Friday 29 August 2014

Is a European (nuclear?) war inevitable if Ukraine joins NATO?

Certainly we should deplore the Russian military intervention in Ukraine and the suffering in the East of that country, but is it worth risking a high likelihood that millions of people will die because the West ends up in a war with Russia? No. How can we save thousands of lives by a war that will kill millions? Yet we are running precisely that risk if we allow Ukraine to join NATO. This will mean that the West will have a duty to go to war with Russia if the Russians refuse an ultimatum to back down - and we should not trust the lives of millions on whether Vladimir Putin can stomach losing face over having to back down.

Certainly Putin is delusional. He is delusional to believe that if he succeeds in capturing large parts of Eastern Ukraine that there will be and end to fighting - it won't, and (unlike Crimea) he will find consistent armed resistance to his forces. Many in the East do not like the Kiev Government, but they do not want to be occupied by the Russian army either. Also Putin is delusional when he goads the west with statements such as: '"Thank God, I think no one is thinking of unleashing a large-scale conflict with Russia. I want to remind you that Russia is one of the leading nuclear powers." See http://www.telegraph.co.uk/news/worldnews/vladimir-putin/11064209/Vladimir-Putin-Dont-mess-with-nuclear-armed-Russia.html

The trouble is that this is precisely what is likely to happen if the Ukraine joins NATO. The road to the first world war was paved with such delusions - on both sides.
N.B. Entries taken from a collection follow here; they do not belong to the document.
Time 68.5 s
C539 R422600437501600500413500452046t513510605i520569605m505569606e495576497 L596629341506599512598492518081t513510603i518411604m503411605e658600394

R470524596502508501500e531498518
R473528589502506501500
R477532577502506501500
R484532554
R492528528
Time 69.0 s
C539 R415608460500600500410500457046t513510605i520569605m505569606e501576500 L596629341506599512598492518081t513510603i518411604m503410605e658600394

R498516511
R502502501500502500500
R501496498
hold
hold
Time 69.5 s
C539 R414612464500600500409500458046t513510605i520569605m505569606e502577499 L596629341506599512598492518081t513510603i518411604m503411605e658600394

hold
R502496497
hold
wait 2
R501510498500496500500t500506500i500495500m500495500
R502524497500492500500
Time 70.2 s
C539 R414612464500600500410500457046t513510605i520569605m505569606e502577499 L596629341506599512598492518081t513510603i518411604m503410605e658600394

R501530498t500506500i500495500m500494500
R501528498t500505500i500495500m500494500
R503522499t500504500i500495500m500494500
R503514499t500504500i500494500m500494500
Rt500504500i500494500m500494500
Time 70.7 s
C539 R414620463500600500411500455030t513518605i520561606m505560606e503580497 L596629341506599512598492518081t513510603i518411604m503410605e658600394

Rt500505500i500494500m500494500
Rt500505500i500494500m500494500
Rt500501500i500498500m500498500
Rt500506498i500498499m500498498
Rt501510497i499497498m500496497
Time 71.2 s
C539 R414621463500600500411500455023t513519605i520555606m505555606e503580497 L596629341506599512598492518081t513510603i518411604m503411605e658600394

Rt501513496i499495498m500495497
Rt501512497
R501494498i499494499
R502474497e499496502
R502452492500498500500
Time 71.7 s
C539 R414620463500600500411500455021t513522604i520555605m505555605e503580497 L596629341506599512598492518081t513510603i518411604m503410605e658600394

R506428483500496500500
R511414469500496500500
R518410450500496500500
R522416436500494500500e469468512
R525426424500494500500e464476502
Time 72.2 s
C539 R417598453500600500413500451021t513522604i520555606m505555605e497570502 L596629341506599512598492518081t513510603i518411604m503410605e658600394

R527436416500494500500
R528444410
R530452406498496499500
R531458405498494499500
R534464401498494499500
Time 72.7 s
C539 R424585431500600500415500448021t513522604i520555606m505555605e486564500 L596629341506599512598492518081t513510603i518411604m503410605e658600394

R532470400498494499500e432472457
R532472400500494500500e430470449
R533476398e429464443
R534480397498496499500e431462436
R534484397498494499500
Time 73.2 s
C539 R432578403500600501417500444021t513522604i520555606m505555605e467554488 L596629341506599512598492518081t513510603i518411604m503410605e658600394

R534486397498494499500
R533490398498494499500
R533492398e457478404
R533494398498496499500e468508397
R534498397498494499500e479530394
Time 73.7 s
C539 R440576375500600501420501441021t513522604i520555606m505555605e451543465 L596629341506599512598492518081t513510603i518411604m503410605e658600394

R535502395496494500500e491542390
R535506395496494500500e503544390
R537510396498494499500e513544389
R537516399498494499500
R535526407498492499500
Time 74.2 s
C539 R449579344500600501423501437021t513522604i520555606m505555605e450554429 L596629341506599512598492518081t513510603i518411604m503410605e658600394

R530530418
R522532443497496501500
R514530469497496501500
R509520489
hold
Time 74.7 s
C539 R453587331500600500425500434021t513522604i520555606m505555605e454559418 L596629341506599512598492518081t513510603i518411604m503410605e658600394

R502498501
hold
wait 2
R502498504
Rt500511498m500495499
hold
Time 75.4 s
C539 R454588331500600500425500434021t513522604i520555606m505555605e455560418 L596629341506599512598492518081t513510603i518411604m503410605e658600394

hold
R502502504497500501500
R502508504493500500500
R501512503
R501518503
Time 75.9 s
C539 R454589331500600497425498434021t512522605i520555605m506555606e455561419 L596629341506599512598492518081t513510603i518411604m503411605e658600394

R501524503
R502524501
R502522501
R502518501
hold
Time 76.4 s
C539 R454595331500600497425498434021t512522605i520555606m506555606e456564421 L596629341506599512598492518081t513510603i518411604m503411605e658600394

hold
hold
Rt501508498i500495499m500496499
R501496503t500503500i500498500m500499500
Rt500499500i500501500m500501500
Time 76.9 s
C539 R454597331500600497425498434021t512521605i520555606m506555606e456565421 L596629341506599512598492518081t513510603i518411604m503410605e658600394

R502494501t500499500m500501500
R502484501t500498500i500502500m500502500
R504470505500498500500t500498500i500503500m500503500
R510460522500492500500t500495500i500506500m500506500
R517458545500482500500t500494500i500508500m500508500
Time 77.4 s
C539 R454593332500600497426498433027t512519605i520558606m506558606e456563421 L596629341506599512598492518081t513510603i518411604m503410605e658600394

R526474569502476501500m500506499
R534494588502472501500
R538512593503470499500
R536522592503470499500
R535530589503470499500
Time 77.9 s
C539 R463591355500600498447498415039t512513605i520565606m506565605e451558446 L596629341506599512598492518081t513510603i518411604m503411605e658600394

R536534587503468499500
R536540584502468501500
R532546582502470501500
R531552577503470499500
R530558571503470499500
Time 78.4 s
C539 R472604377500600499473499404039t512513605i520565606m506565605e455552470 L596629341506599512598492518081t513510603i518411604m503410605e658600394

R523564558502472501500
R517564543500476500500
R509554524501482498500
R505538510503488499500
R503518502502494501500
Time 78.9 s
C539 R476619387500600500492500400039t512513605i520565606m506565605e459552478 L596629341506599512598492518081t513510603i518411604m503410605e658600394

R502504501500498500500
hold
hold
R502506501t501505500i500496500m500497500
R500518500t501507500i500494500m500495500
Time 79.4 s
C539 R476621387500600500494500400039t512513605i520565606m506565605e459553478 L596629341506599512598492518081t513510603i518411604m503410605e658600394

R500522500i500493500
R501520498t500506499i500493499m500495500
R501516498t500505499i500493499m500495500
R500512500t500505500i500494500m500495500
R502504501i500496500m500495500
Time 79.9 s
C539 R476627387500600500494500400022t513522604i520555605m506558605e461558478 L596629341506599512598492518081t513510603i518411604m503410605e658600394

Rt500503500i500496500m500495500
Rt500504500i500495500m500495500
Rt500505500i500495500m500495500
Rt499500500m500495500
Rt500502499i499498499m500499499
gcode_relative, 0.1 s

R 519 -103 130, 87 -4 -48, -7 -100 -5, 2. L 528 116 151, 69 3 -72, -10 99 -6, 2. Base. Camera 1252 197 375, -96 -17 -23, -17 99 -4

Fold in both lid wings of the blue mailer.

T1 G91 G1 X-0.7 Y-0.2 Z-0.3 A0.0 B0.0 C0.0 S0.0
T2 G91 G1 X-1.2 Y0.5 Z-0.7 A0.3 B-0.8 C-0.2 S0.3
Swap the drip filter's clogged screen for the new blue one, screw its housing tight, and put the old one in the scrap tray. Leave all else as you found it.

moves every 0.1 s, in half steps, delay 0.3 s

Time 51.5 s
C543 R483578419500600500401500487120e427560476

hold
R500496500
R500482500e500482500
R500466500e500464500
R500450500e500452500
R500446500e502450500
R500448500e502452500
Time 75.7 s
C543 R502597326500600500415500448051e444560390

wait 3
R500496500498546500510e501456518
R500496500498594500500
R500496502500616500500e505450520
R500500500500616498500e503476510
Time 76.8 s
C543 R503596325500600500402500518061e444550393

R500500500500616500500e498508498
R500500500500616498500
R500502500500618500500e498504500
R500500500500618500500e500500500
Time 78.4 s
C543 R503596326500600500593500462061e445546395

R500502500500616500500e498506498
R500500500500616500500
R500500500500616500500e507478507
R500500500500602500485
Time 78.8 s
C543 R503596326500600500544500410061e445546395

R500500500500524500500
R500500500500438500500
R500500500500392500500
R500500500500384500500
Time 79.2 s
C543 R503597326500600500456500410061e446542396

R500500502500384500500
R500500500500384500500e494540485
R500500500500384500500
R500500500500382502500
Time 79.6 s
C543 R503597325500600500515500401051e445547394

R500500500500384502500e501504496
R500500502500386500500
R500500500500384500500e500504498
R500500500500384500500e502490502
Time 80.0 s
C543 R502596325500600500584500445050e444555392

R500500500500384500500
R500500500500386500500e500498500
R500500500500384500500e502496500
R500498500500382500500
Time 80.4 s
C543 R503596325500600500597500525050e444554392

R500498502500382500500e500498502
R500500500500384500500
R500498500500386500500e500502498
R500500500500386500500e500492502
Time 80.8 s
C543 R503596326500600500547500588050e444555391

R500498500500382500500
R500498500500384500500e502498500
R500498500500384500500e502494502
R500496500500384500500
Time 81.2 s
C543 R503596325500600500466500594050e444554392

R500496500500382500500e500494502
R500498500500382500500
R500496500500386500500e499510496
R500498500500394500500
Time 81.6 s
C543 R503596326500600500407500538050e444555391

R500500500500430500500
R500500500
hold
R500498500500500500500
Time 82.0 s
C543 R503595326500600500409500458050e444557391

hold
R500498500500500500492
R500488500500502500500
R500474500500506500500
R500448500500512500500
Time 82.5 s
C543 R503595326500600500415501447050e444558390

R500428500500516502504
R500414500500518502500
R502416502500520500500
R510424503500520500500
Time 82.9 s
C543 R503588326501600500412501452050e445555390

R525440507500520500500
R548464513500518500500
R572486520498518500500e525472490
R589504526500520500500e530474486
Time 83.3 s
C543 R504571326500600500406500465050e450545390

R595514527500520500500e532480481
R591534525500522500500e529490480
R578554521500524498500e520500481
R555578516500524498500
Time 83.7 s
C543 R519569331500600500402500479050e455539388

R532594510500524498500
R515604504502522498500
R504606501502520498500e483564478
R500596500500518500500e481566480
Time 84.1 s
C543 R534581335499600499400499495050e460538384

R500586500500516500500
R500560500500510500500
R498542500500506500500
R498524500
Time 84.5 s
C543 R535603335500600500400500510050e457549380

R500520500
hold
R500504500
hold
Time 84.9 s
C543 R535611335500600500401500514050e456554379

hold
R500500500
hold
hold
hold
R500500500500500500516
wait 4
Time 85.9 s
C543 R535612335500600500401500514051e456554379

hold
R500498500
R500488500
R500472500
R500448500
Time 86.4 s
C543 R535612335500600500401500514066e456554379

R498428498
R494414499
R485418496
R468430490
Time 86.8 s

The West has long suffered under the logic of  'something must be done' without appreciating whether killing more people will actually make things better. Now I'm not a pacifist, but I do not think that we should take actions that make a bad situation into a catastrophe. Rather we should press the Ukrainians to settle for a solution that will eventually be more or less the same anyway - some sort of Federal relationship involving autonomy for the Donbas Region.

The Putin regime is very unsavoury, that is for sure, and he will come unstuck as he persists with his current strategy. But the best way to deal with him is to let have him have enough rope, so that he becomes more and more bogged down in a quagmire of an unwinnable war inside Ukraine. That way he either will have to come to terms or he will lose, but millions of people across Europe will not die in the process.